Affimer technology developer Avacta (LSE:AVCT) expects to gain the CE mark for its AffiDX SARS-CoV-2 antigen lateral flow test and then launch the test in May. Forecasts do not include any income from these tests, which could be distributed in 25 European markets. This could test could become worth more than all the company’s other products and assets. There is capacity for between 5 million and 30 million tests to be produced each month. The test could conceivably generate £500m in revenues in a full year without utilising all that capacity and the gross margin could be more than 30%. finnCap’s low case estimate is that the test is worth £280m. The upside is considerably more.
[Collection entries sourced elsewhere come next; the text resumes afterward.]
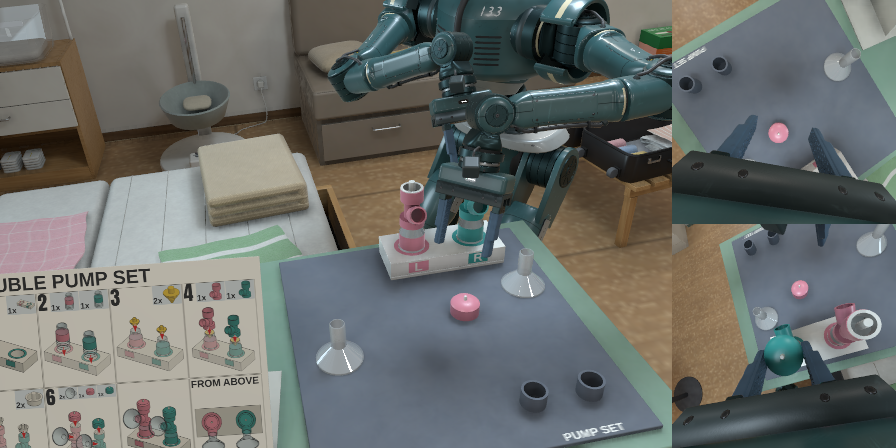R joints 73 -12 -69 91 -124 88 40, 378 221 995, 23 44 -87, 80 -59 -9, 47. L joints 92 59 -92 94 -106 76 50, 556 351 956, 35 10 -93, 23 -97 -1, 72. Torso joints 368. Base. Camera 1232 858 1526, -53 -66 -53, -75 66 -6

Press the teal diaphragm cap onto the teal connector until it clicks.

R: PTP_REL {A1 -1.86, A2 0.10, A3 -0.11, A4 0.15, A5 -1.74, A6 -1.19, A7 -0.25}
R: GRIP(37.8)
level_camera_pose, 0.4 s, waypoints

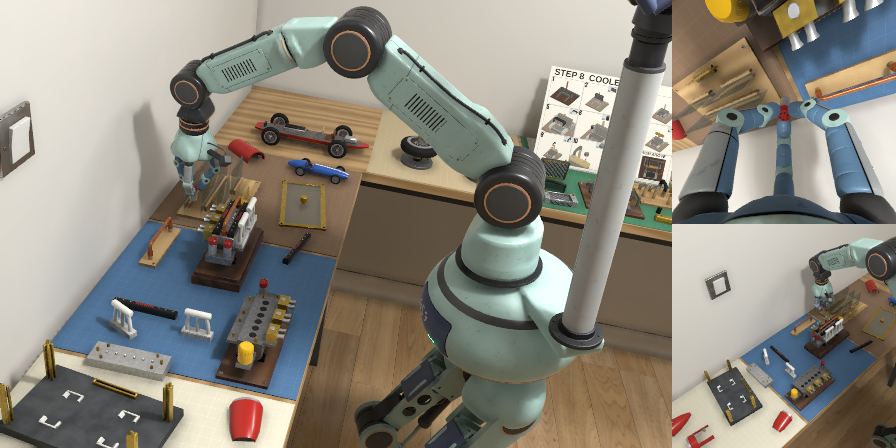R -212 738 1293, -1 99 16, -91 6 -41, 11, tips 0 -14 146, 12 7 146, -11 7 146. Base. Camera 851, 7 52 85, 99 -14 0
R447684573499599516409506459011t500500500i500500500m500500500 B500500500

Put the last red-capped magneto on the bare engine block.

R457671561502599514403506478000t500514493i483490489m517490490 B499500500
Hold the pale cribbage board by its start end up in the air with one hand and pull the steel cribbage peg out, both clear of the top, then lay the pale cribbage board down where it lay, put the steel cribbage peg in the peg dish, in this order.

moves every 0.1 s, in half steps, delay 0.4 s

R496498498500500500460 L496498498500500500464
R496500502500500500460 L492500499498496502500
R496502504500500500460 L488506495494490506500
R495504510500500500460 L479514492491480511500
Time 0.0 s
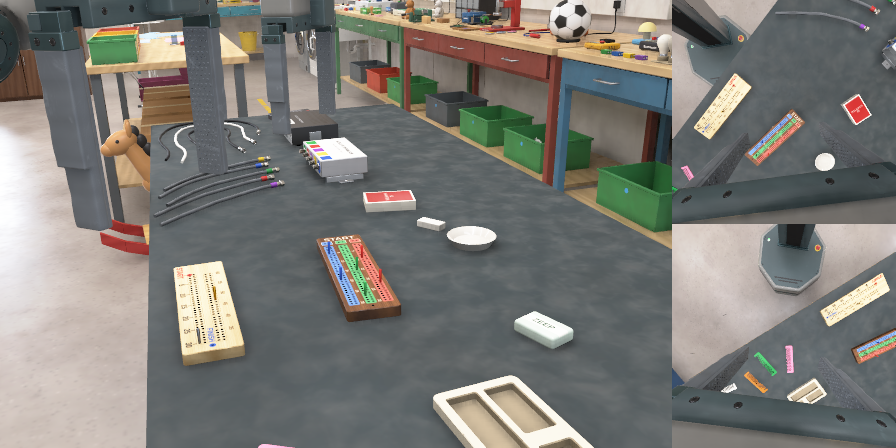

The therapeutics part of the business is on course to start a phase I study for the AVA6000 treatment for solid tumours, the first treatment from the pre|CISION platform, in the third quarter. Cash is not concern because there should be net cash at the end of 2022 even though spending is being increased and this does not include the potential cash flow from lateral flow test sales.

There was a £1.7m write-off of intangible assets relating to the animal health business. This has been restructured and is back to breakeven. This is a non-core business that could raise a small amount of cash if sold. The share price slipped back to 233p after the 2020 results, which is nearly covered by the low case scenario and the other assets. Positive news later in the year about the rate of sales of the Covid-19 test should push the share price higher. Buy for the Covid-19 test growth and the longer-term potential of affimers.


Antimicrobial technology developer Byotrol (LSE: BYOT) confirmed it is on course to make a £1.5m pre-tax profit on revenues of £11m in 2020-21 and finnCap has introduced 2021-22 forecasts. Net cash was £1.7m at the end of March 2021 and it is forecast to grow to £2.8m one year later. The 2021-22 earnings are expected to grow by 23% to 0.39p a share. That is based on modest growth in revenues to £11.2m, which is based on flat product revenues as monthly sales return to more normal levels. There could be additional upside from additional licensing income. Byotrol should become an increasingly cash generative business and, at 7p, the prospective 2021-22 multiple of less than 15 is too low for a company with such growth prospects. Buy.